Inverse function of a polynomial
What is the inverse function of $f(x) = x^5 + 2x^3 + x - 1?$ I have no idea how to find the inverse of a polynomial, so I would greatly appreciate it if someone could show me the steps to solving this problem. Thank you in advance!
Solution 1:
This is an experimental way of working out the inverse.
We can treat the polynomial like an expansion \begin{equation} f(x) = -1 + x + 0x^2 + 2x^3 + 0x^4 + x^5 + 0x^6 + 0x^7 + \cdots \end{equation} then we can perform a Series Reversion on this to give the inverse series (as an infinite expansion) \begin{equation} f^{-1}(x) = (1+x) -2(1+x)^3 +11(1+x)^5-80(1+x)^7+665(1+x)^9-\cdots \end{equation} at a glance this doesn't seem to helpful, but if we search the coefficients in the OEIS we seem to get a hit!

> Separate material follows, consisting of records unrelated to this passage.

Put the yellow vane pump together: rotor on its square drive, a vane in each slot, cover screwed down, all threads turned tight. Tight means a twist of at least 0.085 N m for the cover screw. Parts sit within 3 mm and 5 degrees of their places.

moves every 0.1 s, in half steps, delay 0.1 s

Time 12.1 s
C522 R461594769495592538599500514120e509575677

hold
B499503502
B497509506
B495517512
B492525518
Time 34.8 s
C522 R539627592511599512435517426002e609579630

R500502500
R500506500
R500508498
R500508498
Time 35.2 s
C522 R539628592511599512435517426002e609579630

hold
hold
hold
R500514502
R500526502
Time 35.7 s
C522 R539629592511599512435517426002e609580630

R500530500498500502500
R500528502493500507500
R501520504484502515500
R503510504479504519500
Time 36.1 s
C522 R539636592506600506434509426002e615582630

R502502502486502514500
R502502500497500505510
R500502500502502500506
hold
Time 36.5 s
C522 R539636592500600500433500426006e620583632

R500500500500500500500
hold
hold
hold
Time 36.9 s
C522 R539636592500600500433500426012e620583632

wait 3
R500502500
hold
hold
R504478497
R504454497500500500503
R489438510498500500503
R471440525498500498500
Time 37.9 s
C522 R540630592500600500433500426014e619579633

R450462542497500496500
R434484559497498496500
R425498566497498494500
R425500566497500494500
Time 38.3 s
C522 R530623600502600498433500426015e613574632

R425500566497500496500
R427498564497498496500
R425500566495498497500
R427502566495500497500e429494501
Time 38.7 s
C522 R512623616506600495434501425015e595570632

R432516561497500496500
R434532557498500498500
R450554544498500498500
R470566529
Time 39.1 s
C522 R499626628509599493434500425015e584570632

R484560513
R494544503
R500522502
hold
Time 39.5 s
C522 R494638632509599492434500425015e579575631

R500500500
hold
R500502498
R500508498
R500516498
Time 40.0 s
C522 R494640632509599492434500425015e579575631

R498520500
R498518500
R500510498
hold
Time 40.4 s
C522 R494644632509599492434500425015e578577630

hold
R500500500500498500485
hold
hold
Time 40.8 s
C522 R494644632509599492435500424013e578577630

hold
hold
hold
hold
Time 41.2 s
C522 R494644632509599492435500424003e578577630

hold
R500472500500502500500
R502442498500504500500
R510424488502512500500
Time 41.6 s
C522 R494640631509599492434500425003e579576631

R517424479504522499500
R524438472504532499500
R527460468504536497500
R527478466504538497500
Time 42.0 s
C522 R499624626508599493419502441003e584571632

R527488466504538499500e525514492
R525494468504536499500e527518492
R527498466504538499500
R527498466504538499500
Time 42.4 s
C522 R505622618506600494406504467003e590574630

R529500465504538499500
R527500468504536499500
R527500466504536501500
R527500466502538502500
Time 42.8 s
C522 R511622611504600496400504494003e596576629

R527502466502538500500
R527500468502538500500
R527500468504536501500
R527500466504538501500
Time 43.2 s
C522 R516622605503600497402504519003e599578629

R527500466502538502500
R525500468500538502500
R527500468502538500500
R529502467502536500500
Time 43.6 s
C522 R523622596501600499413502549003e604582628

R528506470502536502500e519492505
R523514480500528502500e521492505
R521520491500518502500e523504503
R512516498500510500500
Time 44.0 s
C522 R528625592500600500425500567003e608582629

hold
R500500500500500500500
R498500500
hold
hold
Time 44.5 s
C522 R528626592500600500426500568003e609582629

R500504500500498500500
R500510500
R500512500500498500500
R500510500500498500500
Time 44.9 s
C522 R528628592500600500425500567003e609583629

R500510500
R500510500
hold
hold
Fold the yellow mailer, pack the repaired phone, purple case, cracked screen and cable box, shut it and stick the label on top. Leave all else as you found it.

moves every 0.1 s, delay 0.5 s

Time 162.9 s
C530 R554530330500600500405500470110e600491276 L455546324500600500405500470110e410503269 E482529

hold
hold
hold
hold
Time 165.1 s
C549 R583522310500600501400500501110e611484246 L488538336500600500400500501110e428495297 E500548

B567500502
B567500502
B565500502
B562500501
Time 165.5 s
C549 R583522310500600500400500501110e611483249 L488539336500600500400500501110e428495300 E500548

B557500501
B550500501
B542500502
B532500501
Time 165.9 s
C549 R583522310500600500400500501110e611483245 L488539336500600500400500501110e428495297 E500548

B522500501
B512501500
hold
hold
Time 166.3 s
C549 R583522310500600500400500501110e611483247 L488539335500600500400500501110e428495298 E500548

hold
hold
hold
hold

It would appear (conjecture) that the general coefficient is then \begin{equation} a(n) = \binom{5n+1}{n}\frac{(-1)^n}{2n+1} \end{equation} and we could write that \begin{equation} f^{-1}(x) = \sum_{n=0}^\infty \binom{5n+1}{n}\frac{(-1)^n}{2n+1}(x+1)^{2n+1} \end{equation} if we evaluate that in Mathematica, it gives \begin{equation} f^{-1}(x)=(1+x)\;_4F_3\left(\frac{2}{5},\frac{3}{5},\frac{4}{5},\frac{6}{5}\bigg|\frac{3}{4},\frac{5}{4},\frac{6}{4}\bigg|-\frac{5^5}{4^4}(1+x)^2 \right) \end{equation} a generalised hypergeometric function. If we plot the composition of these two i.e $f(f^{-1}(x))$ or $f^{-1}(f(x))$ the plot seems to indicate \begin{equation} f(f^{-1}(x))=f^{-1}(f(x))=x \end{equation} of course this is not a proof, and evaluating the inverse function may become numerically unstable if $x$ becomes too large.
Solution 2:
Generally, you say $y=$ your polynomial and solve for $x$. Fifth degree polynomials are generally not solvable. The general approach for a quadratic would be essentially the quadratic formula. Given $y=ax^2+bx+c$, you find $x=\frac {-b \pm \sqrt{b^2-4a(c-y)}}{2a}$. You need to pick one sign to get a function.
Solution 3:
As others indicated, there is no algebraic formula for the inverse function $f^{-1}$. The inverse functions exists (since $f$ is increasing), but there are serious algebraic obstructions to solving $y=x^5 + 2x^3 + x - 1$ for $x$.
But we can find particular values of $f^{-1}$ and of its derivative. For example, to find $f^{-1}(3)$ we would just have to note that $f(1)=3$. Therefore, $f^{-1}(3)=1$. (The number $3$ is lucky here; if asked about $f^{-1}(4)$, one would need a numerical method, e.g., a calculator.)
Also, the inverse function theorem can be used to find the derivative of $f^{-1}$ at $3$: $$ (f^{-1})'(3) = \frac{1}{f'(1)} = \frac{1}{5+6+1} = \frac{1}{12} $$
Related question.
Solution 4:
You need to solve the equation
$$x^5 + 2x^3 + x - 1=y$$ for $x$. Unfortunately, such quintic equations are known to have no closed-form solution in general, and this one does not escape the rule.
Anyway, there is a little backdoor, as a quintic can be (after painful computation) reduced to the form known as Bring Quintic Form
$$x^5-x-a=0.$$
Under this particular form, the solutions of $x$ in terms of $a$ are called the Bring radicals of $a$. So if you accept this special univariate function in your toolbox, then you can invert the quintic polynomials.
The cases of linear, quadratic, cubic and quartic polynomials can be solved with the usual functions, with increasing difficulty.